Il a demandé la requalification de cette rupture en licenciement sans cause réelle et sérieuse et le paiement des indemnités correspondantes.

 

Les juges ont accédé à sa demande tendant à la requalification de la rupture, et retenu un licenciement sans cause réelle et sérieuse, mais ils l’ont débouté de sa demande d’indemnité conventionnelle de licenciement (CA Paris, 17 septembre 2002).

 

Interprétant l’article de la CCN correspondant (article 26 de la CCN du 10 janvier 2000), les magistrats ont estimé que l’indemnité n’était due qu’au salarié licencié pour insuffisance professionnelle.
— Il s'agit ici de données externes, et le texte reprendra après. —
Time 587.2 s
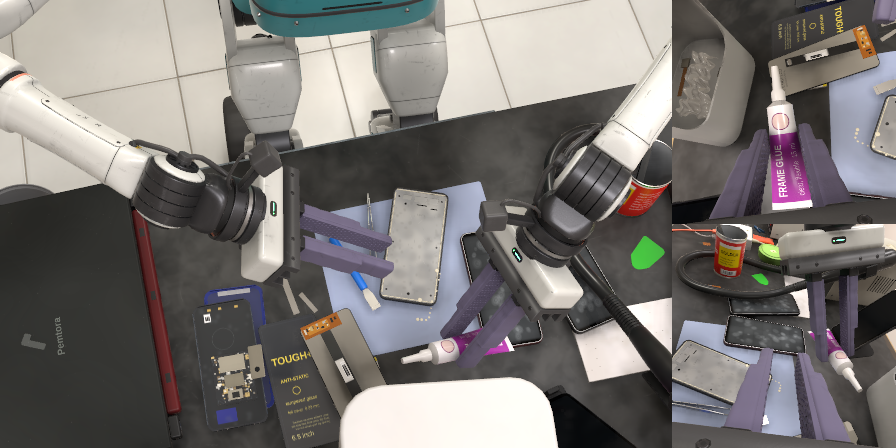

Ils ont ainsi pris en considération le motif de la rupture.

 

La chambre sociale de la Cour de cassation avait censuré l’arrêt et retenu une interprétation extensive de l’accord : en présence de dispositions accordant une indemnité de licenciement pour motif non disciplinaire résultant d’une insuffisance professionnelle ou d’une inaptitude physique, "il en résulte nécessairement que ces dispositions sont applicables lorsque le licenciement est dépourvu de cause réelle et sérieuse" (Cass.soc., 8 mars 2005, n°01-44.752).

 

Néanmoins, les juges de la cour de renvoi ont rejeté la demande d’indemnité faisant prévaloir l’intention des rédacteurs de la convention, lesquels n’ont entendu accorder le bénéfice de l’indemnité " qu’aux salariés licenciés pour insuffisance professionnelle ou incapacité physique". "Le juge ne saurait étendre l’application de ces dispositions au-delà de la convention collective en reconnaissant un droit à l’indemnité conventionnelle de licenciement à des salariés licenciés pour des causes autres que celles limitativement énumérées", ont-ils souligné.

 

Mais finalement, statuant en assemblée plénière, la Haute juridiction a confirmé l’interprétation de la chambre sociale et imposé le versement de l’indemnité conventionnelle de licenciement au salarié licencié en l’absence de cause réelle et sérieuse.

 

Peu importe donc le motif de licenciement et l’intention des rédacteurs de la convention collective : l’employeur est débiteur de l’indemnité conventionnelle de licenciement dès lors qu’un licenciement est jugé sans cause réelle et sérieuse, sauf licenciement pour motif disciplinaire ou en raison d’une condamnation pour crime ou délit touchant à l’honneur ou à la probité.